Mod 3 is pretty simple. If $x_n$ accesses the bit at place $n$, We can compress the number without changing the modulus like:

$\sum_{i=0}^{i+=2} x_i - \sum_{i=1}^{i+=2} x_i$ \% 3 = x\%3$

This is constant time for fixed-precision ints!

    def mod3(x):
        oe = 0,0
        i = 1
        while x < 0:
            oe[i] = x&1
            i ^= 1
            x>>=1
        return (oe[0] - oe[1]) % 3

The most intuitive approach for dividing is recursive. It takes advantage of

$\frac{1}{3} = \frac{1}{4} + \frac{1}{16} + \frac{1}{64} + \dots$

    def div3(x):
        s = x>>2
        return s + div3(s+(x&3)) \ 
               if x>5 else       \
               1 if x>2 else 0 

I suspected better accuracy for the floor of x/3 could be found by approaching from over, not under.

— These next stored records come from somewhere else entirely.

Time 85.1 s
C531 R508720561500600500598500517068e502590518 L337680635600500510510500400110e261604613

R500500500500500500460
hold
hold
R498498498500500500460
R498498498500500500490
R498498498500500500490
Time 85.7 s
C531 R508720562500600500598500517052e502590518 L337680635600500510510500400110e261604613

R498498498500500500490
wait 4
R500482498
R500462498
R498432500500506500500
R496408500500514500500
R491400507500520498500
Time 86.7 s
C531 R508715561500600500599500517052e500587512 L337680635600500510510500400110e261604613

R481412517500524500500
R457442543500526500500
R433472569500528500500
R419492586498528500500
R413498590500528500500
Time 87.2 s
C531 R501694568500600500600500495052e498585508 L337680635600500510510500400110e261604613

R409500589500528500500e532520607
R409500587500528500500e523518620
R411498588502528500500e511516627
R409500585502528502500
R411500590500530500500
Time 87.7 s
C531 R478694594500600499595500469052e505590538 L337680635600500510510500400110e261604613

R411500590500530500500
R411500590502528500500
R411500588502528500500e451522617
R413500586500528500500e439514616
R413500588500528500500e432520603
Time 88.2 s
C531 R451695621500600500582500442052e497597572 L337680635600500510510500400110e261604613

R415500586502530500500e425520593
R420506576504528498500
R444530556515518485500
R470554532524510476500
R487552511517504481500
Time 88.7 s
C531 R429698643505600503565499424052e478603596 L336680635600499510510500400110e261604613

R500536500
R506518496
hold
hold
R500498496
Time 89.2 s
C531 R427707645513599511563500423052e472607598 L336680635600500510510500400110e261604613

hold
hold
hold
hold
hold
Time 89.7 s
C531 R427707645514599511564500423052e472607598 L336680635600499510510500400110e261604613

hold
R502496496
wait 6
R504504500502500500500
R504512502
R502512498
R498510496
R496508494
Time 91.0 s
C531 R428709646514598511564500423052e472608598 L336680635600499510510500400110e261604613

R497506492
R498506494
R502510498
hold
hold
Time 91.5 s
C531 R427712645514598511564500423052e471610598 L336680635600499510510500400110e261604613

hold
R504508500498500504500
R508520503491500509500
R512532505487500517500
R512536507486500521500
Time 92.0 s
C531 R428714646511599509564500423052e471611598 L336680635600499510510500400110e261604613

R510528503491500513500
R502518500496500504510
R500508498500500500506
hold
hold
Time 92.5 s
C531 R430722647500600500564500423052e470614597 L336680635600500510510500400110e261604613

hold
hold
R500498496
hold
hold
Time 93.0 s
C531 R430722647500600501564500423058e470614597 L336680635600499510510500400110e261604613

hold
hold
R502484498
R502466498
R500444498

The following iterative algorithm was not much more accurate, ultimately. This essentially stems from $\frac{1}{3} = \frac{1}{2} - \frac{\frac{1}{3}}{2}$.

    def div3(x):
        def lg(n): return 0 if n<2 else 1 + lg(n>>1)
        s = 1
        q = lg(x)
        x<<=q
        x>>=1
        e = x
        while x>3:
            d,m = x>>2, x&3
            e -= d 
            x = d+m
        return (e>>q)